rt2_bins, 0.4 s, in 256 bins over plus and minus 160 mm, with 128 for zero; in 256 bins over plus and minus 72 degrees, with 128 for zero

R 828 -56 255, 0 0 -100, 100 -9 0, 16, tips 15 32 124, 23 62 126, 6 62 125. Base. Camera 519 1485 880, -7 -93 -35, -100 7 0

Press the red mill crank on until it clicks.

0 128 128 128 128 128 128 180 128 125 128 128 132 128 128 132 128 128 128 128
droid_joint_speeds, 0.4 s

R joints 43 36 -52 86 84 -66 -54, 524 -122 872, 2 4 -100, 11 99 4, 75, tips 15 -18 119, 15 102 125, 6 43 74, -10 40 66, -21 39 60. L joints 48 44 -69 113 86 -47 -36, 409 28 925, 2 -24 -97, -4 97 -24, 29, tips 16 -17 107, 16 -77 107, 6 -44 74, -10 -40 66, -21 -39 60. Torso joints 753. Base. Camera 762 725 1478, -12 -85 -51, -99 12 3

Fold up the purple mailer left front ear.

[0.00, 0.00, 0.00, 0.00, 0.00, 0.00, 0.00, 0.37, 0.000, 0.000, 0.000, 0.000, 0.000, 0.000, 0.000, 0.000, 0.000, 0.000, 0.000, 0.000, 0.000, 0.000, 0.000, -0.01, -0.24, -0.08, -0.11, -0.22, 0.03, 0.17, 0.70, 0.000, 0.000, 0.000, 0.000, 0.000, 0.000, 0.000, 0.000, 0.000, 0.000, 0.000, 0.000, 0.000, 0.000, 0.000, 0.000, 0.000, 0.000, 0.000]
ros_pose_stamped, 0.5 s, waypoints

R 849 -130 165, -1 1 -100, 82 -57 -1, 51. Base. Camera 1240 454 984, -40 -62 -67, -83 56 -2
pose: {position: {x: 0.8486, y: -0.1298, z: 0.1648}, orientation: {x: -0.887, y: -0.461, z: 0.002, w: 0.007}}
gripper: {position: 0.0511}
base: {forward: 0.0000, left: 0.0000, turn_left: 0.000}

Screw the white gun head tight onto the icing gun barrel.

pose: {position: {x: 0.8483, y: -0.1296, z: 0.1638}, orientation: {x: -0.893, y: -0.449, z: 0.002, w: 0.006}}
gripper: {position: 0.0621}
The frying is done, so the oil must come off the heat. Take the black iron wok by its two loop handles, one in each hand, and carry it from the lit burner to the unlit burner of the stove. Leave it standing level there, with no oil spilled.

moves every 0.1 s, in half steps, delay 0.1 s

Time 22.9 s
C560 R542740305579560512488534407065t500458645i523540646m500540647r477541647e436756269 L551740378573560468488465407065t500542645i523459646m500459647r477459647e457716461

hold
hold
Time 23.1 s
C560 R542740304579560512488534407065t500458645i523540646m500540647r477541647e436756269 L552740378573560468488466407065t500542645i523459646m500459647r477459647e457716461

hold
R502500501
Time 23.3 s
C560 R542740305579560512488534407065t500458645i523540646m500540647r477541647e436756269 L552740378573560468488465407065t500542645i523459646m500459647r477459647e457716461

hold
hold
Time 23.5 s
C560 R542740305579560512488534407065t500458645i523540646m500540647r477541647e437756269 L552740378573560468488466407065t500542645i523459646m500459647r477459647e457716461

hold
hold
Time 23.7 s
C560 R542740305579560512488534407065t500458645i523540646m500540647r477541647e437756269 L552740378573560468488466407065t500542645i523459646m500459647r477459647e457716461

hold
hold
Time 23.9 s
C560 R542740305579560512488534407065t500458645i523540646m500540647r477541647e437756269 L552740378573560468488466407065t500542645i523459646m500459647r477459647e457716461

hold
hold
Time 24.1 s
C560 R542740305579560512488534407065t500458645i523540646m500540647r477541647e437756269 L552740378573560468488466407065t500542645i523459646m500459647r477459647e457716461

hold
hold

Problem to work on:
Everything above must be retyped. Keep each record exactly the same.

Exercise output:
rt2_bins, 0.4 s, in 256 bins over plus and minus 160 mm, with 128 for zero; in 256 bins over plus and minus 72 degrees, with 128 for zero

R 828 -56 255, 0 0 -100, 100 -9 0, 16, tips 15 32 124, 23 62 126, 6 62 125. Base. Camera 519 1485 880, -7 -93 -35, -100 7 0

Press the red mill crank on until it clicks.

0 128 128 128 128 128 128 180 128 125 128 128 132 128 128 132 128 128 128 128
droid_joint_speeds, 0.4 s

R joints 43 36 -52 86 84 -66 -54, 524 -122 872, 2 4 -100, 11 99 4, 75, tips 15 -18 119, 15 102 125, 6 43 74, -10 40 66, -21 39 60. L joints 48 44 -69 113 86 -47 -36, 409 28 925, 2 -24 -97, -4 97 -24, 29, tips 16 -17 107, 16 -77 107, 6 -44 74, -10 -40 66, -21 -39 60. Torso joints 753. Base. Camera 762 725 1478, -12 -85 -51, -99 12 3

Fold up the purple mailer left front ear.

[0.00, 0.00, 0.00, 0.00, 0.00, 0.00, 0.00, 0.37, 0.000, 0.000, 0.000, 0.000, 0.000, 0.000, 0.000, 0.000, 0.000, 0.000, 0.000, 0.000, 0.000, 0.000, 0.000, -0.01, -0.24, -0.08, -0.11, -0.22, 0.03, 0.17, 0.70, 0.000, 0.000, 0.000, 0.000, 0.000, 0.000, 0.000, 0.000, 0.000, 0.000, 0.000, 0.000, 0.000, 0.000, 0.000, 0.000, 0.000, 0.000, 0.000]
ros_pose_stamped, 0.5 s, waypoints

R 849 -130 165, -1 1 -100, 82 -57 -1, 51. Base. Camera 1240 454 984, -40 -62 -67, -83 56 -2
pose: {position: {x: 0.8486, y: -0.1298, z: 0.1648}, orientation: {x: -0.887, y: -0.461, z: 0.002, w: 0.007}}
gripper: {position: 0.0511}
base: {forward: 0.0000, left: 0.0000, turn_left: 0.000}

Screw the white gun head tight onto the icing gun barrel.

pose: {position: {x: 0.8483, y: -0.1296, z: 0.1638}, orientation: {x: -0.893, y: -0.449, z: 0.002, w: 0.006}}
gripper: {position: 0.0621}
The frying is done, so the oil must come off the heat. Take the black iron wok by its two loop handles, one in each hand, and carry it from the lit burner to the unlit burner of the stove. Leave it standing level there, with no oil spilled.

moves every 0.1 s, in half steps, delay 0.1 s

Time 22.9 s
C560 R542740305579560512488534407065t500458645i523540646m500540647r477541647e436756269 L551740378573560468488465407065t500542645i523459646m500459647r477459647e457716461

hold
hold
Time 23.1 s
C560 R542740304579560512488534407065t500458645i523540646m500540647r477541647e436756269 L552740378573560468488466407065t500542645i523459646m500459647r477459647e457716461

hold
R502500501
Time 23.3 s
C560 R542740305579560512488534407065t500458645i523540646m500540647r477541647e436756269 L552740378573560468488465407065t500542645i523459646m500459647r477459647e457716461

hold
hold
Time 23.5 s
C560 R542740305579560512488534407065t500458645i523540646m500540647r477541647e437756269 L552740378573560468488466407065t500542645i523459646m500459647r477459647e457716461

hold
hold
Time 23.7 s
C560 R542740305579560512488534407065t500458645i523540646m500540647r477541647e437756269 L552740378573560468488466407065t500542645i523459646m500459647r477459647e457716461

hold
hold
Time 23.9 s
C560 R542740305579560512488534407065t500458645i523540646m500540647r477541647e437756269 L552740378573560468488466407065t500542645i523459646m500459647r477459647e457716461

hold
hold
Time 24.1 s
C560 R542740305579560512488534407065t500458645i523540646m500540647r477541647e437756269 L552740378573560468488466407065t500542645i523459646m500459647r477459647e457716461

hold
hold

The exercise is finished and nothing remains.